To: tejek who wrote (93764)2/17/2000 2:39:00 AM
From: Mani1  Respond to of 1573414
 
Ted Re <<do you think there is considerable performance difference between a 550 and 650. I have to decide which chip I am going to go with......the price difference is about $80. That's not a big deal but I don't know that I need a 650 since I run very few graphics and I never play any of the internet level games.>>

I would pay the extra $80 with 128 MB of ram. You then should be good for 2.5 years. The extra 100 MHz won't make any difference now, but it can delay your next upgrade by 6 months or so.

Mani



To: tejek who wrote (93764)2/17/2000 2:44:00 AM
From: Y. Samuel Arai  Read Replies (1) | Respond to of 1573414
 
Ted: Re: ...do you think there is considerable performance difference between a 550 and 650. I have to decide which chip I am going to go with......the price difference is about $80. That's not a big deal but I don't know that I need a 650 since I run very few graphics and I never play any of the internet level games.

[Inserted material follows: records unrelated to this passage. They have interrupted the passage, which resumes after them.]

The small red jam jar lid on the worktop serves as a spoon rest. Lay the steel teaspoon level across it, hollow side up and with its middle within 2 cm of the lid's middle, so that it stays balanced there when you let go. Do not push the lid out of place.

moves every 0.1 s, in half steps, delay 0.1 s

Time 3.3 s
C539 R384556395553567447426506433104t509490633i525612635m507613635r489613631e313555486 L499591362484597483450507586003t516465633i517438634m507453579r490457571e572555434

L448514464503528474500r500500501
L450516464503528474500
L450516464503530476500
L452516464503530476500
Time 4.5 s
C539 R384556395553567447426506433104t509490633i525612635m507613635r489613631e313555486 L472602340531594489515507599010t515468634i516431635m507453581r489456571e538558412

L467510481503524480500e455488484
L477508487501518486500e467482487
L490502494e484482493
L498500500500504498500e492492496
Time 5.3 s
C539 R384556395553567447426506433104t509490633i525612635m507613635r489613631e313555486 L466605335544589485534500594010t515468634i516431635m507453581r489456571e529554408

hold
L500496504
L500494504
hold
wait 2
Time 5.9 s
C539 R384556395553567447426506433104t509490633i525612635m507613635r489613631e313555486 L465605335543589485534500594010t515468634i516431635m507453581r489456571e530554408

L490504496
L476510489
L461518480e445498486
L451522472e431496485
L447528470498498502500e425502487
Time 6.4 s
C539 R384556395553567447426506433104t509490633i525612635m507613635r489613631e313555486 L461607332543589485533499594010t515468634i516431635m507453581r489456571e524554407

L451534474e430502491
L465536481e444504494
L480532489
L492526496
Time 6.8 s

I know you posed this question for Mani, but for the price difference, I'd go for the 650... better yet get a 550 and get the $85 Afterburner GFD and overclock it to 750-850.
outsideloop.com

I purchased one of their customized systems, and its great! (500 overclocked to 750, 100% guaranteed stable). It has been 100% stable so far. Now they have 550Mhz Athlon systems overclocked up to 800 and even 850Mhz, all guaranteed to be 100% stable.

So I think you could easily OC your 550 to 700+ yourself without problems.

There are other GFD devices out there, but I found Outside Loop's Afterburner GFD to be much more elegant in design with its rotary dials to control voltage and frequency, compared with the dip-switch solution of everyone else.